Foto de Classic Films

Orígenes e influencia

A la hora de rodar La parada de los monstruos Tod Browning tenía un certero conocimiento de causa sobre el tema circense. En su adolescencia trabajó en papeles de diversa índole en un circo, y posteriormente lo hizo en una sala de variedades. Este bagaje de juventud se nota en el amor que supura cada fotograma por el circo en general y por los freaks en particular. No es, por lo tanto, descabellado decir que este mundo es una constante para Tod Browning, toda vez que dirigió otras películas con el circo como entorno de desarrollo de la acción. Un aventajado ejemplo es Garras humanas (1927), un tremebundo drama donde de nuevo hay un trío amoroso en un circo que dará lugar a situaciones verdaderamente grotescas. También es digna de mención El trío fantástico (1925), donde se narran las andanzas de unos titiriteros.
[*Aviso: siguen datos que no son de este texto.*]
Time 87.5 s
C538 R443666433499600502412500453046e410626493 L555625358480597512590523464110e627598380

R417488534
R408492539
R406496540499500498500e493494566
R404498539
La parada de los monstruos, a pesar de haber sufrido un diverso surtido de censuras e incluso denuestos de la propia productora (la Metro nada menos), ha obtenido el resarcimiento de haberse convertirse en una película de culto con una nada desdeñable prole de películas influencia por la obra de Tod Browning. Podemos mencionara Lynch y su pasión por la deformidad en Cabeza borradora (1977) y sobre todo en El hombre elefante (1980). Tampoco sería descabellado nombrar a David Cronemberg y sus desvaríos con el body horror  y la nueva carneIncluso una serie como American horror story basa su cuarta temporada en freaks similares a los de La parada de los monstruos. Un poco más de cerca nos pilla Álex de la Iglesia cuya admiración por el cine de Tod Browning fue manifiesta en Balada triste de trompeta (2010).
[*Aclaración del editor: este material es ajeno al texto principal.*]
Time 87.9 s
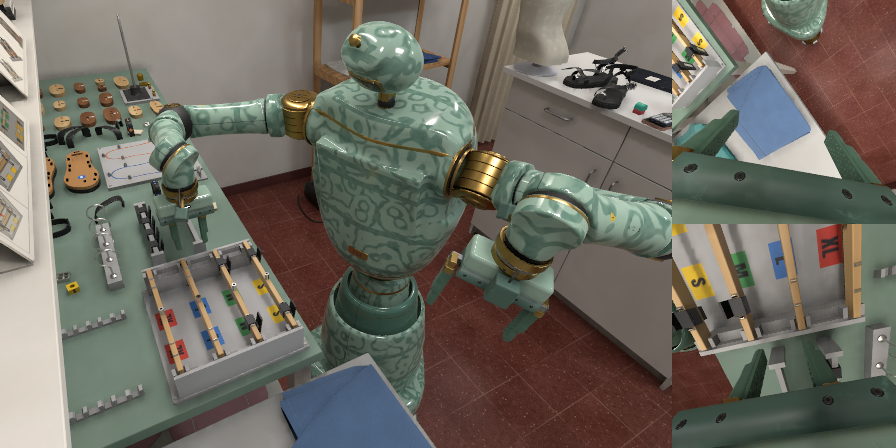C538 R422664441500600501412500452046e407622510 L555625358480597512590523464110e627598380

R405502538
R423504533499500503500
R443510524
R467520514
La parada de los monstruos
Foto de Classic Films

Conclusión

La parada de los monstruos es una película que surgió como una anomalía y todavía hoy, casi noventa años después, sigue teniendo una fragancia algo extraña y perturbadora. Tod Browning hace que la película sea a un tiempo un drama siniestro, un tierno alegato a favor de la diversidad, y una taxativa defensa de lo deforme. También flirtea con el terror, quizá también hacia nosotros mismos. Cuando vemos la película sentimos que los monstruos no son los freaks, sino, a veces, los que son (somos) tenidos por «normales».